Did you hear about the atheists who went ballistic when a few Alabama high school football players were baptized on the football field? It happened one day after practice. I am not sure the setting was the best decision, but I guess water and words can seem pretty offensive to some, no matter where it happens.

Some churches have apparently realized the power in these actions to the point that they have staged spontaneous baptisms during their services. Elevation Church in Charlotte has been accused of doing just that. Of course, a supposed guide instructs those involved to keep the baptisms to thirty to forty-five seconds, in order to keep the service flowing. Baptism is very powerful, but apparently can get very boring if it takes too long.

The power of baptism can still be seen in popular culture also. Have you seen how many celebrities still get their babies baptized? If Celine Dion and Fergie still seek out this sacrament for their children, it must be powerful stuff. Even the royal families of the world, with all their power and money, seek assistance from a higher power for their little ones.
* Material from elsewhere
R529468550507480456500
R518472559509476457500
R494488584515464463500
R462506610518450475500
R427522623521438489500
But alas, churches everywhere are sparsely populated on Sundays, and a growing secularism is engulfing many modern societies. Parents often bring their children for baptism, and then leave for seven years until it is time for first Communion preparation. This is not cynicism. It is fact.

Either the actions and words of baptism are not really that powerful or something is wrong. As people baptized into the body of Christ, we know that there is real power in the sacrament. Somehow, by our actions and words after baptism, we have allowed that power to be diminished. The power of baptism to radically change the world has been compromised.

When Jesus came to John to be baptized, he accepted a commission, one that would lead to his death on a cross. After his baptism, he went into the desert to prepare for the living out of this commission, and to be tempted and tested. It was the baptism that served as a sign of new beginning. It also was the preparation needed to survive in the desert. The people at the baptism witnessed Jesus’ direct purposeful experience with the entire Trinity. That experience provided what was needed for the next steps.

When we were baptized, we were also commissioned. We also then journey in a desert where life is not always easy, and we are tempted at every turn. But if we allow ourselves to suffer a type of sacramental amnesia, we forget that we have received anything at all. We enter into the world without the power that is our birthright as adopted sons and daughters of God.

The good news is the power of baptism is always there for us to reclaim. We must never fall into a trap of believing perhaps what happened as an infant does not have a bearing on our lives as adults. When baptized individuals come to the Catholic Church from other denominations, they are never re-baptized. They are assisted in reclaiming that power that was always there. When Catholics who have journeyed away from the church return, it is the power of the baptism received years ago that worked to bring them back.

When we reclaim that power, and we again accept and take seriously our commission, we become an instrument of God that can literally change the world.

What Jesus received from John, Jesus transformed into a direct purposeful experience with him. This new baptism brings about new creations. That which is broken is now repaired, and a world that is broken has the opportunity to begin again.

What are those atheists on that football field so afraid of anyway? Do they think those players will really be different after some simple words and actions? Will those players then feel they have received a commission to go into the world and make a radical difference? I hope so.

Tracy Earl Welliver, MTS


Dear Jesus, help me to spread your fragrance everywhere I go;
flood my soul with your spirit and life;
penetrate and possess my whole being so completely
that all my life may be only a radiance of yours;
shine through me and be so in me
that everyone with whom I come into contact
may feel your presence within me.
Let them look up and see no longer me—but only Jesus.